This manual discusses several topics of interest to programmers writing applications for the IRIX operating system on Silicon Graphics computers. These topics include memory management, interprocess communication, models of parallel computation, file and record locking, font access, and internationalization.
This manual contains the following major parts:
Part I, “The Process Address Space,” tells how the virtual address space of a process is created and how objects are mapped into it.
Part II, “Interprocess Communication,” covers all the facilities for communicating and coordinating among processes such as semaphores, shared memory, signals, message queues, and file and record locks.
Part III, “Advanced File Control,” describes advanced uses of disk files: file locking, asynchronous I/O, direct I/O, and guaranteed-rate I/O.
Part IV, “Models of Parallel Computation,” gives an overview of the different ways you can specify parallel execution in Silicon Graphics systems.
Part V, “Working With Fonts,” discusses typography and font use on Silicon Graphics computers, and describes the Font Manager library.
Part VI, “Internationalizing Your Application,” explains how to create an application that can be adapted for use in different countries.
Appendix A, “ISO 3166 Country Names and Abbreviations,” lists country codes for use with internationalization and localization.
This manual assumes that you are writing an application that executes under IRIX version 6.2 or later, and that you are familiar with the programming conventions of UNIX in general and IRIX in particular.
All examples are in the C language, although the descriptions are valid for C++ or any other language that provides access to IRIX kernel functions, such as Silicon Graphics Ada95 or MIPSpro Fortran 90.
In addition to this manual, which covers specific IRIX features, you will need to refer to Silicon Graphics manuals that describe compilers and programming languages. Some of the most useful are listed in Table i.

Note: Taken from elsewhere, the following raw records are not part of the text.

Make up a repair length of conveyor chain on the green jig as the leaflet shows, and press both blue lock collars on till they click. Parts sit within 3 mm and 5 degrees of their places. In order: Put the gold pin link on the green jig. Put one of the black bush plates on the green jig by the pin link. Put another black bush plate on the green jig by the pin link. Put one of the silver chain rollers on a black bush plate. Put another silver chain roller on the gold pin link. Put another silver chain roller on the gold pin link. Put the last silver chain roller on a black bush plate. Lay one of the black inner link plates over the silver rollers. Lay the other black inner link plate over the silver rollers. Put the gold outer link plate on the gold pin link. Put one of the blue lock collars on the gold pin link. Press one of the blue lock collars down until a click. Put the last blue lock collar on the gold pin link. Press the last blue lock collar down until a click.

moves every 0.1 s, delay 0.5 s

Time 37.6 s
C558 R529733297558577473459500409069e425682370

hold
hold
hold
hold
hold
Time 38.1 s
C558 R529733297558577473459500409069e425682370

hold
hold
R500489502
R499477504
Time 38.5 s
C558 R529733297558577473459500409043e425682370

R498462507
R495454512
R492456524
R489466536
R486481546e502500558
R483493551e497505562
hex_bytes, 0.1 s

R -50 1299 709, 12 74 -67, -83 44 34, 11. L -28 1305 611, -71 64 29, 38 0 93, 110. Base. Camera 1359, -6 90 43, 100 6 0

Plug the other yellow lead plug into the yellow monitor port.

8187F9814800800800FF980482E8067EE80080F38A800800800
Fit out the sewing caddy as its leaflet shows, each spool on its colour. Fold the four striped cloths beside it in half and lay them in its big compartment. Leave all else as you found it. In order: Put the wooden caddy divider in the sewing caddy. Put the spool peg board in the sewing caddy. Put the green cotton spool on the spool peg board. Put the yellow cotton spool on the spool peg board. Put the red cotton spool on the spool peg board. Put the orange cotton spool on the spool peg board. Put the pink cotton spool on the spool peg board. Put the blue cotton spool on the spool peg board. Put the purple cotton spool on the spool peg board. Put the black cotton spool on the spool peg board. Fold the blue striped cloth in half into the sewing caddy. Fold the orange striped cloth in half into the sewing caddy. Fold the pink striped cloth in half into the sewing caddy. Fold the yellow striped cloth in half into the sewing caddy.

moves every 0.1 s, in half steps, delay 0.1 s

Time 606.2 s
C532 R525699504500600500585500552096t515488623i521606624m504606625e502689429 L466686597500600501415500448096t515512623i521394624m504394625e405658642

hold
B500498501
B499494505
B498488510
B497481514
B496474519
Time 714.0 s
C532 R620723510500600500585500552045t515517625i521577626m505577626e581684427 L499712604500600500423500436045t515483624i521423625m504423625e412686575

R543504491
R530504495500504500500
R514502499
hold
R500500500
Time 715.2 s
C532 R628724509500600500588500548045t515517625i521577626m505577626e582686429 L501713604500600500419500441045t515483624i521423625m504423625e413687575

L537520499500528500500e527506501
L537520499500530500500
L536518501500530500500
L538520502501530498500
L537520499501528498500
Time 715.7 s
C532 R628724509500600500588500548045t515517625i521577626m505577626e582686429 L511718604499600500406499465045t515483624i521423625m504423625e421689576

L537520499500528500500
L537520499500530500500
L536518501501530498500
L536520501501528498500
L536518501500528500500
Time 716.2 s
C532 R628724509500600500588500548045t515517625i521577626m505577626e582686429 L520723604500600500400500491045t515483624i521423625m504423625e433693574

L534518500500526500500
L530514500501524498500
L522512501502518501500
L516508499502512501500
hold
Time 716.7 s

Overview of the IRIX library of manuals for developers
Programming on Silicon Graphics Systems: An Overview
Compiling, linking, and tuning programs in C, C++, or Fortran
MIPSpro Compiling and Performance Tuning Guide
Writing modules in assembly language.
MIPSpro Assembly Language Programmer's Guide
C Language Reference Manual
C++ Language System Overview
MIPSpro Fortran 77 Programmer's Guide
MIPSpro Fortran 90 Programmer's Guide
IRIX Admin: System Configuration and Tuning
Writing real-time applications
REACT/Pro Real Time Programmer's Guide
Controlling devices directly
IRIX Device Driver Programmer's Guide
Details of the MIPS processor hardware
MIPS R4000 Microprocessor User's Manual
You can find additional information about internationalization from X/Open Company Limited. X/Open Portability Guide, Volume 1, XSI Commands and Utilities, Volume 2; XSI System Interface; and Volume 3, XSI Supplementary Definitions. Berkshire, United Kingdom. Prentice-Hall, Inc.
Silicon Graphics manuals are usually read online using IRIS InSight. This manual and many of the books in Table i are installed as part of the IRIS Development Foundation feature. When the books are installed or mounted on your workstation, use the command iiv, or double-click the IRIS InSight icon, to launch IRIS Insight. Then select the book you want from the “bookshelf” display.
When the manuals are not accessible to your workstation you can examine or order any Silicon Graphics manual on the World Wide Web using the following URL: http://techpubs.sgi.com.
This manual uses the conventions and symbols shown in Table ii.
Type of Information
Example of Typography
Filenames and pathnames
This structure is declared in /usr/include/sys/time.h.
IRIX command names and options used in normal text
Update these variables with systune; then build a new kernel with autoconfig -vf.
Names of program variables, structures, and data types, used in normal text
Global variable mainSema points to an IRIX semaphore, which has type usema_t.
Names of IRIX system functions, library functions, and functions in example code
Use mmap() to map an object into the address space, and munmap() to remove it.
Names of IRIX reference (man) pages. You can click on any of these to display the page
See the plock(2) reference page.
When complete lines of example code or commands are set off from normal text, they are displayed as follows.
ipcrm -s semid
Parts of the code or command that need to be typed exactly as shown are displayed in a monospaced font. Operands that you supply are italicized.